Key Takeaways
- Adjusted after-tax earnings at Porsche SE came in at €2.9 billion for 2025, representing an approximately 9% year-over-year decrease
- Performance was hampered by challenges at Volkswagen and Porsche AG, including elevated operational costs
- Net debt decreased modestly to €5.1 billion compared to €5.2 billion previously
- Portfolio holdings contributed €193 million in gains, with major contributions from drone manufacturer Quantum Systems and AI chip firm Celestial AI
- A €100 million commitment was made to a new European defence technology investment fund
Shares of Porsche SE declined 2.7% during Thursday’s opening session, trailing the broader market’s performance.
Porsche Automobil Holding SE, PAH3.DE
The holding company disclosed adjusted after-tax earnings of €2.9 billion for the complete 2025 fiscal year, marking approximately a 9% decline versus the previous year. This downturn was predominantly attributed to struggles throughout the Volkswagen Group, where Porsche SE maintains a 31.9% ownership stake and controls 53.3% of voting shares.
Volkswagen has faced considerable headwinds recently — including tariff pressures, intensifying competition from Chinese automotive manufacturers, and substantial expenses related to its electric vehicle transition. Meanwhile, Porsche AG, the performance vehicle division where Porsche SE holds a 12.5% stake, suspended its EV expansion program in September, generating additional costs.
The holding company’s net debt showed marginal improvement, declining to €5.1 billion from €5.2 billion year-over-year — a slight reduction that still represents a considerable debt burden.
Portfolio Holdings Deliver Strong Performance
Despite core challenges, some areas performed well. The holding company’s diversified portfolio investments generated €193 million in earnings, with drone technology firm Quantum Systems accounting for €114 million and semiconductor innovator Celestial AI contributing €47 million.
The total carrying value of these portfolio investments has approximately doubled to roughly €535 million since fiscal year-end 2024 — a metric management emphasized in its results.
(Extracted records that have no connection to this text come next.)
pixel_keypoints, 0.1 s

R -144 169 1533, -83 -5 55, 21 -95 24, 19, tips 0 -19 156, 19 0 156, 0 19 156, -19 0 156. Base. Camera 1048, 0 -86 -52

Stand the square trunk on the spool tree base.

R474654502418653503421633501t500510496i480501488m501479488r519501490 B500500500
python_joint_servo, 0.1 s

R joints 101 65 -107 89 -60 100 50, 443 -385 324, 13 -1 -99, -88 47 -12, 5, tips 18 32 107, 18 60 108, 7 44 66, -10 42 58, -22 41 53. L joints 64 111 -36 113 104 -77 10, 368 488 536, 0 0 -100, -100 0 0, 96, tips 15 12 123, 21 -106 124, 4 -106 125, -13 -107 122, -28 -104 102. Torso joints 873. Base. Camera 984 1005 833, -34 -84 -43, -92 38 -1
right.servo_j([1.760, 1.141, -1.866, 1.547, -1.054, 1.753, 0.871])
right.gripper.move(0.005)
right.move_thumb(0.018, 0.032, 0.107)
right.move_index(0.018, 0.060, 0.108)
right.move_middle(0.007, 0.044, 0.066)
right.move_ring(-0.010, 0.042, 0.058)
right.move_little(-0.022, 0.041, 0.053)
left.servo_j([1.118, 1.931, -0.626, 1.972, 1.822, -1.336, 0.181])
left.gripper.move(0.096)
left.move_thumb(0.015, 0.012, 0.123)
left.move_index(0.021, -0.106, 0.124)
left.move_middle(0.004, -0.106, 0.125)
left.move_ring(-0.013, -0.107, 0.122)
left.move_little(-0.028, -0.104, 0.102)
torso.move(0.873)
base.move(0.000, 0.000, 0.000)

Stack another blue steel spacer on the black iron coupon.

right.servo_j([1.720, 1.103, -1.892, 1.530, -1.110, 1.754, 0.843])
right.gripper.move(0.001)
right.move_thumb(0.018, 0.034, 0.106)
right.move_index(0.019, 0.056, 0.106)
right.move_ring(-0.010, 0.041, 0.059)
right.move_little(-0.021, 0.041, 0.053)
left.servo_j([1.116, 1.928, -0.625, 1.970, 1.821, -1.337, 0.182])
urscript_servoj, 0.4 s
Chairman of the board Hans Dieter Poetsch described the company’s investment portfolio as “a key strategic asset.”
Expanded Commitment to Defence Sector
Reflecting broader strategic shifts within German industry, Porsche SE disclosed a €100 million capital allocation to a newly established defence technology fund managed by investment firm DTCP.
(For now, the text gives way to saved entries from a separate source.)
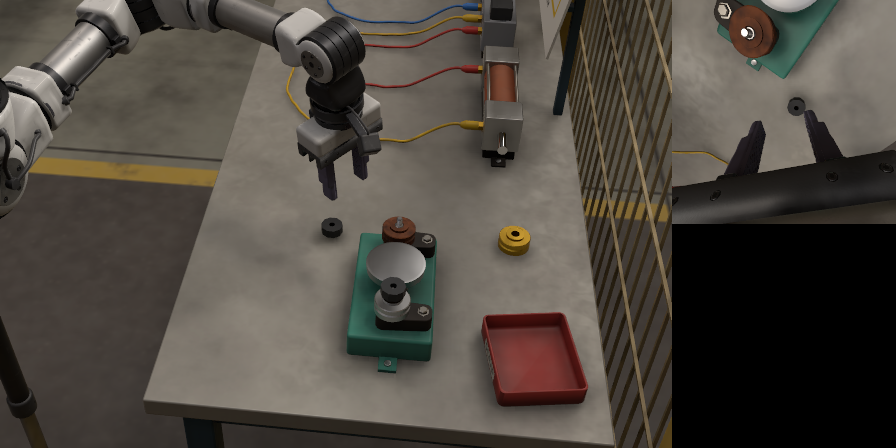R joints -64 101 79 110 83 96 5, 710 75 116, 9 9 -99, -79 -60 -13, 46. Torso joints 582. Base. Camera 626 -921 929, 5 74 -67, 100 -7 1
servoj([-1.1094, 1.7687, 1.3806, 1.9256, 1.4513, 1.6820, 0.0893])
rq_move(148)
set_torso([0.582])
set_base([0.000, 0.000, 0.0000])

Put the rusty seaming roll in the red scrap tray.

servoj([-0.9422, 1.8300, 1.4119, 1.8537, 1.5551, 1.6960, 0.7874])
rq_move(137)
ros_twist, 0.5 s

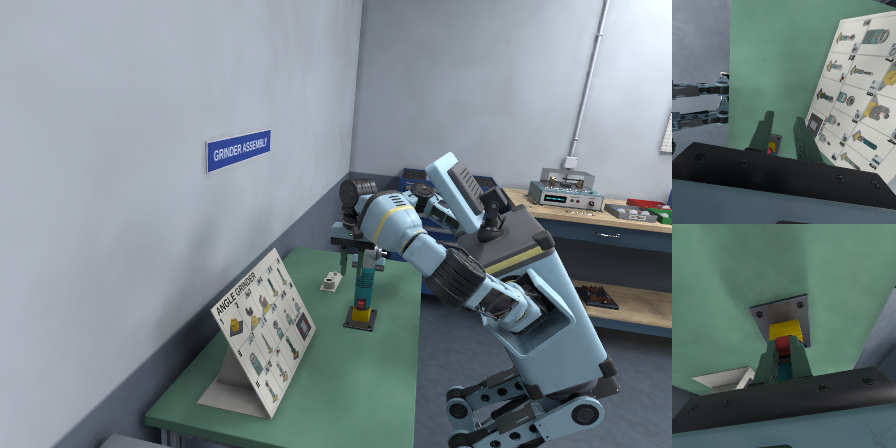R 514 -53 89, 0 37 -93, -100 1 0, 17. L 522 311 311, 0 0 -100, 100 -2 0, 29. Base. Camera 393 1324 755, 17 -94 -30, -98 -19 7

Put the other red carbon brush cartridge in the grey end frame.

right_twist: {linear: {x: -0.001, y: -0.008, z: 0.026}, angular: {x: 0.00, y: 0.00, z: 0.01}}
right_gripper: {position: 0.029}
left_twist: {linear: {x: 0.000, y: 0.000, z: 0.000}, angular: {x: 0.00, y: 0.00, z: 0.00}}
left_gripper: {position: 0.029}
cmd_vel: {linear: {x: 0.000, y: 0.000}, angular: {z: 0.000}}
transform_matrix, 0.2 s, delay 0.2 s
This fund focuses on European technology startups developing capabilities in cyber defence, artificial intelligence, and related sectors. Interest in defence and technology investments has increased significantly as ongoing conflicts in Ukraine and the Middle East have elevated the sector’s strategic importance.
Poetsch emphasized the company’s ongoing commitment to Volkswagen as a core holding, highlighting €1 billion in cost reductions implemented across the group during the past year.
“We expect the management of both Volkswagen AG and Porsche AG to view the challenging situation as an opportunity to implement the strategic adjustments,” he stated.
Looking ahead to 2026, Porsche SE provided guidance for adjusted group profit after tax in a range between €1.5 billion and €3.5 billion — an unusually broad span that underscores uncertainty surrounding its primary automotive investments. Net debt is forecast to end the year between €4.7 billion and €5.2 billion.
The substantial range in guidance figures clearly indicates the limited visibility management currently has regarding the upcoming fiscal year.
Porsche SE stock was trading down 2.99% at the time of this report.